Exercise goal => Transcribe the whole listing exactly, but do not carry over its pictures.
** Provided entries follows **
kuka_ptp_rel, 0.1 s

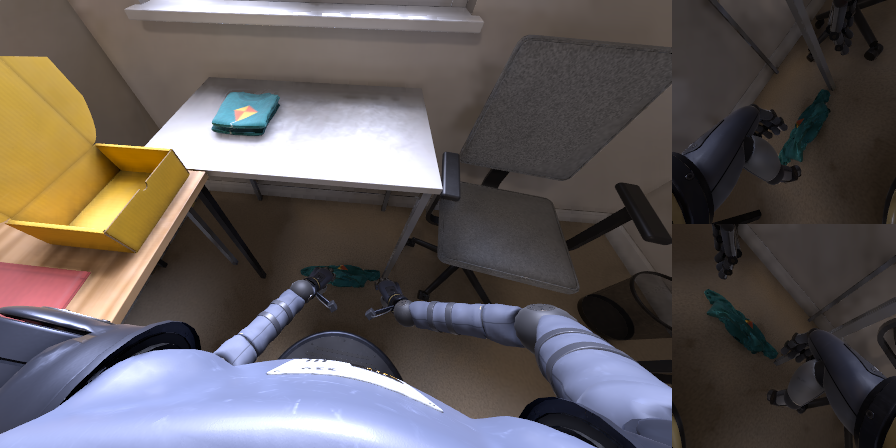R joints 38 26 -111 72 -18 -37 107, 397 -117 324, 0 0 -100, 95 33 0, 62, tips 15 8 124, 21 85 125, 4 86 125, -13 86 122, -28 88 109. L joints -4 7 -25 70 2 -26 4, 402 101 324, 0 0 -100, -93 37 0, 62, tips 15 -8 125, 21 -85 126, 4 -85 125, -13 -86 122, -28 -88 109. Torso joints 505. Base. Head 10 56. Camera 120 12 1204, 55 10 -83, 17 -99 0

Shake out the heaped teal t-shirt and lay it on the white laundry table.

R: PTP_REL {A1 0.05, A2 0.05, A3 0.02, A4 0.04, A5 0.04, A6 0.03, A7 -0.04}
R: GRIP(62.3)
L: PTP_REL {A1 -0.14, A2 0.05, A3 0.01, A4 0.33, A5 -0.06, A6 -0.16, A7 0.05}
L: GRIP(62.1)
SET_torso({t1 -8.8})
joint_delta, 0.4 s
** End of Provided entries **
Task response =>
kuka_ptp_rel, 0.1 s

R joints 38 26 -111 72 -18 -37 107, 397 -117 324, 0 0 -100, 95 33 0, 62, tips 15 8 124, 21 85 125, 4 86 125, -13 86 122, -28 88 109. L joints -4 7 -25 70 2 -26 4, 402 101 324, 0 0 -100, -93 37 0, 62, tips 15 -8 125, 21 -85 126, 4 -85 125, -13 -86 122, -28 -88 109. Torso joints 505. Base. Head 10 56. Camera 120 12 1204, 55 10 -83, 17 -99 0

Shake out the heaped teal t-shirt and lay it on the white laundry table.

R: PTP_REL {A1 0.05, A2 0.05, A3 0.02, A4 0.04, A5 0.04, A6 0.03, A7 -0.04}
R: GRIP(62.3)
L: PTP_REL {A1 -0.14, A2 0.05, A3 0.01, A4 0.33, A5 -0.06, A6 -0.16, A7 0.05}
L: GRIP(62.1)
SET_torso({t1 -8.8})
joint_delta, 0.4 s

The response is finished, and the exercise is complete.